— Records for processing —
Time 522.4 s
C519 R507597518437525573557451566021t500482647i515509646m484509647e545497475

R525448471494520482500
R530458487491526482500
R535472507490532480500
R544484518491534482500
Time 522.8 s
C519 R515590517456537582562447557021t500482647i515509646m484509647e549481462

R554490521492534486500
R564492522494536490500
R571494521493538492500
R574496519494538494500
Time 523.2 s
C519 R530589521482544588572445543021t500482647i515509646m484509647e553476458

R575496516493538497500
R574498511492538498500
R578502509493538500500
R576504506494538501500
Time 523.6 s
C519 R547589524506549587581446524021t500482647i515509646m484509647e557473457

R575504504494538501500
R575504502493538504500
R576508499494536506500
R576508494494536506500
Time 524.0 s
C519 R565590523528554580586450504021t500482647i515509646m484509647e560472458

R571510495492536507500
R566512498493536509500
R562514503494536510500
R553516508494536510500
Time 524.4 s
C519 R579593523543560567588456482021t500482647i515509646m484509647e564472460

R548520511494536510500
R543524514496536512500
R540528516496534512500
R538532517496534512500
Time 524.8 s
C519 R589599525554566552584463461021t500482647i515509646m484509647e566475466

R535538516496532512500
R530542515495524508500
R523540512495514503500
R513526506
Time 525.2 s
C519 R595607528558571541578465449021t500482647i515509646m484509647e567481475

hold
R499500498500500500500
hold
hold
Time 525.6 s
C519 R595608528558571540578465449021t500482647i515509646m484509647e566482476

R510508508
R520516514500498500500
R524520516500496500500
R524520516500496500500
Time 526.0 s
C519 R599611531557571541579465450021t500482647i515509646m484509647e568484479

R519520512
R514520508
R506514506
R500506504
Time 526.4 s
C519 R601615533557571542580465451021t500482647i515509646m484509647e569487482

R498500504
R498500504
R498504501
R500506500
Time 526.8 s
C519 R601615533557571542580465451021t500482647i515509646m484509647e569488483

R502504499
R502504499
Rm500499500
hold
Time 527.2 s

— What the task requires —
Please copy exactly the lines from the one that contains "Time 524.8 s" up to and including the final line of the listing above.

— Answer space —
Time 524.8 s
C519 R589599525554566552584463461021t500482647i515509646m484509647e566475466

R535538516496532512500
R530542515495524508500
R523540512495514503500
R513526506
Time 525.2 s
C519 R595607528558571541578465449021t500482647i515509646m484509647e567481475

hold
R499500498500500500500
hold
hold
Time 525.6 s
C519 R595608528558571540578465449021t500482647i515509646m484509647e566482476

R510508508
R520516514500498500500
R524520516500496500500
R524520516500496500500
Time 526.0 s
C519 R599611531557571541579465450021t500482647i515509646m484509647e568484479

R519520512
R514520508
R506514506
R500506504
Time 526.4 s
C519 R601615533557571542580465451021t500482647i515509646m484509647e569487482

R498500504
R498500504
R498504501
R500506500
Time 526.8 s
C519 R601615533557571542580465451021t500482647i515509646m484509647e569488483

R502504499
R502504499
Rm500499500
hold
Time 527.2 s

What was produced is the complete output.